The graph of \(f\) has a local minimum at A(\(1\), \(1\)) and a local maximum at B.
Use the quotient rule to show that \(f'(x) = \frac{{2{x^2} – 2}}{{{{( – 2{x^2} + 5x – 2)}^2}}}\) .[6]
Hence find the coordinates of B.[7]
Given that the line \(y = k\) does not meet the graph of f , find the possible values of k .[3]
Answer/Explanation
Markscheme
correct derivatives applied in quotient rule (A1)A1A1
\(1\), \( – 4x + 5\)
Note: Award (A1) for 1, A1 for \( – 4x\) and A1 for \(5\), only if it is clear candidates are using the quotient rule.

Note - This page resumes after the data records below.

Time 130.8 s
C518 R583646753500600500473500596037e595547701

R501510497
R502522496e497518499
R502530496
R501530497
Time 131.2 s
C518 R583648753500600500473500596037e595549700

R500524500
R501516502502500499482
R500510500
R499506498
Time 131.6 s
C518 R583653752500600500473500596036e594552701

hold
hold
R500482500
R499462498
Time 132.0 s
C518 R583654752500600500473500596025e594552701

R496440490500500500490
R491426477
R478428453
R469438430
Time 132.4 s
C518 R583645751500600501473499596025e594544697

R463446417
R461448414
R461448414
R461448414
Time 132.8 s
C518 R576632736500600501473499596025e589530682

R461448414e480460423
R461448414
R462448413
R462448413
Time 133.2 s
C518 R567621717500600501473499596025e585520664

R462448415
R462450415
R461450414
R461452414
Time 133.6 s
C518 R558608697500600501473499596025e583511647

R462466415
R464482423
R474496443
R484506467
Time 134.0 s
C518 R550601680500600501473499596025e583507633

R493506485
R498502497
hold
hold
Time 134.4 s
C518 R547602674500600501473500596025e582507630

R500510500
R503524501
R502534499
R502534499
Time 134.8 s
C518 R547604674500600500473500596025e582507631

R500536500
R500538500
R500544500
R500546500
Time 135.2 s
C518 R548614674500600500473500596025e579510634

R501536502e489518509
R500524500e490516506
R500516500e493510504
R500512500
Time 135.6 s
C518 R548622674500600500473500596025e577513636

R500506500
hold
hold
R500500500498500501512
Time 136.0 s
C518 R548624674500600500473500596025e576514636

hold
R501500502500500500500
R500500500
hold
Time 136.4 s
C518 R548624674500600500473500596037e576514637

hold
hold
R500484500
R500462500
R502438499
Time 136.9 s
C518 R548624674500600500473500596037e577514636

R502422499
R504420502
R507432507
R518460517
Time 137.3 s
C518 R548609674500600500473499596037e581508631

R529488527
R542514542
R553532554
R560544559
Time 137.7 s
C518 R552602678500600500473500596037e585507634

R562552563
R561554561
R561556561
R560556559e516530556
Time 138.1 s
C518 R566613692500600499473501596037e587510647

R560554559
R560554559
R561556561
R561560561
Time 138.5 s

correct substitution into quotient rule A1
e.g. \(\frac{{1 \times ( – 2{x^2} + 5x – 2) – x( – 4x + 5)}}{{{{( – 2{x^2} + 5x – 2)}^2}}}\) , \(\frac{{ – 2{x^2} + 5x – 2 – x( – 4x + 5)}}{{{{( – 2{x^2} + 5x – 2)}^2}}}\)
correct working (A1)
e.g. \(\frac{{ – 2{x^2} + 5x – 2 – ( – 4{x^2} + 5x)}}{{{{( – 2{x^2} + 5x – 2)}^2}}}\)
expression clearly leading to the answer A1
e.g. \(\frac{{ – 2{x^2} + 5x – 2 + 4{x^2} – 5x}}{{{{( – 2{x^2} + 5x – 2)}^2}}}\)
\(f'(x) = \frac{{2{x^2} – 2}}{{{{( – 2{x^2} + 5x – 2)}^2}}}\) AG N0
[6 marks]
evidence of attempting to solve \(f'(x) = 0\) (M1)
e.g. \(2{x^2} – 2 = 0\)
evidence of correct working A1
e.g. \({x^2} = 1,\frac{{ \pm \sqrt {16} }}{4}{\text{, }}2(x – 1)(x + 1)\)
correct solution to quadratic (A1)
e.g. \(x = \pm 1\)
correct x-coordinate \(x = – 1\) (may be seen in coordinate form \(\left( { – 1,\frac{1}{9}} \right)\) ) A1 N2
attempt to substitute \( – 1\) into f (do not accept any other value) (M1)
e.g. \(f( – 1) = \frac{{ – 1}}{{ – 2 \times {{( – 1)}^2} + 5 \times ( – 1) – 2}}\)
correct working
e.g. \(\frac{{ – 1}}{{ – 2 – 5 – 2}}\) A1
correct y-coordinate \(y = \frac{1}{9}\) (may be seen in coordinate form \(\left( { – 1,\frac{1}{9}} \right)\) ) A1 N2
[7 marks]
recognizing values between max and min (R1)
\(\frac{1}{9} < k < 1\) A2 N3
[3 marks]
Question
Let \(f(x) = 3x – 2\) and \(g(x) = \frac{5}{{3x}}\), for \(x \ne 0\).
Let \(h(x) = \frac{5}{{x + 2}}\), for \(x \geqslant 0\). The graph of h has a horizontal asymptote at \(y = 0\).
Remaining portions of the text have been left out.